Locally, we see many wives and daughters that are the breadwinners since the husbands are unemployed or under-employed manufacturing workers, or low skilled construction workers.Changing the face of marriage and work: Breadwinners wear lipstick
If you think women still reap more economic benefit than men do from marriage, you may be living in the past. Using census data from 1970 and 2007 to compare U.S.-born married people ages 30 to 44, the Pew Research Center finds the economic gains associated with marriage are now greater for men than women.
The report found:
• More women than men today have college degrees, census data show. In 1970, 64 percent of college graduates were men, 36 percent women; in 2007, 53.5 percent were women, 46.5 percent men.
• Women's earnings grew 44 percent from 1970 to 2007, compared with 6 percent growth for men. Even though men, on average, still make more, women's sharper gains have narrowed the disparity.
• Only 4 percent of husbands had wives who earned more than they did in 1970, compared with 22 percent in 2007.

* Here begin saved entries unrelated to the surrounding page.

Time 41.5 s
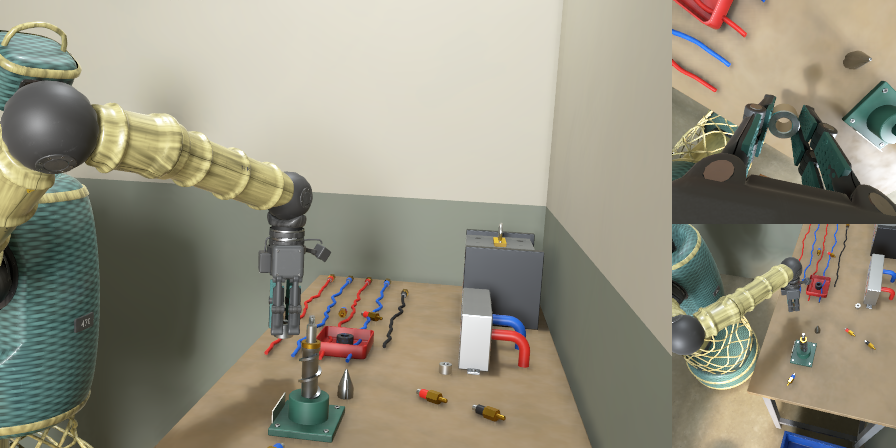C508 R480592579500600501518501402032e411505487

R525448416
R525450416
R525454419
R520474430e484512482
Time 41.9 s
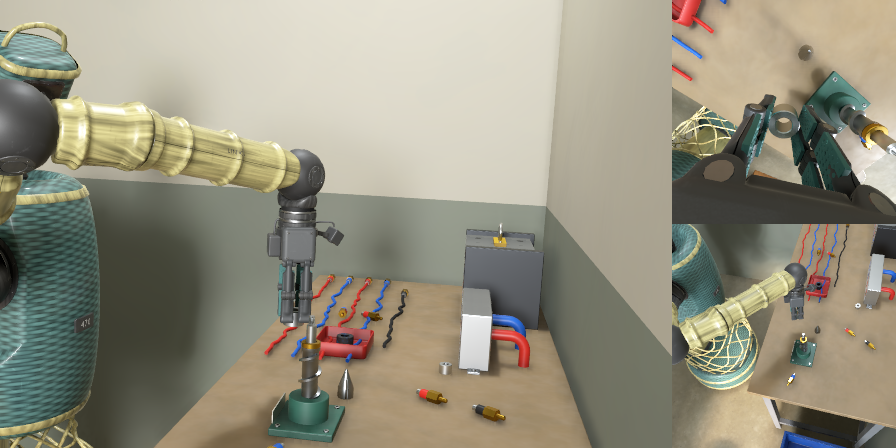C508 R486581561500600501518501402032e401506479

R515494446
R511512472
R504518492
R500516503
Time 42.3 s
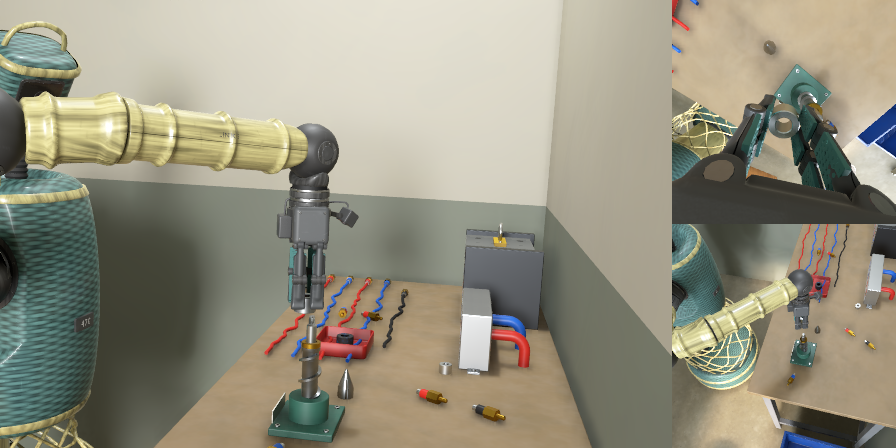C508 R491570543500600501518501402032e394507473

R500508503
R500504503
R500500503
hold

The Pew researchers also said the economic downturn is reinforcing the gender-reversal trends, with men losing jobs more often than women. "Marriage is a different deal than it was 40 years ago," says Richard Fry, a co-author of the study. "Typically, most wives did not work, so for economic well-being, marriage penalized guys with more mouths to feed but no extra income. Now most wives work. For guys, the economics of marriage have become much more beneficial."
Coontz has been struck by the dramatic loss of manufacturing jobs that in the past had enabled men without college education to earn enough money to raise a family. The loss of those jobs, said Coontz, "is something no feminist would take pleasure in."
Yet she said the data also reflect the fact that many husbands no longer feel compelled to be the sole bread- winner and are embracing a bigger share of household responsibilities.
"If it weren't for the gains of the women's movement, which have produced a steady equalization of women's wages and new incentives for women to get more education . . . most families would have stagnated in their living standards even before the recession," Coontz said. link
Many of the wives and daughters work in the local healthcare industry, but the husbands refuse to train for, or take jobs in this industry.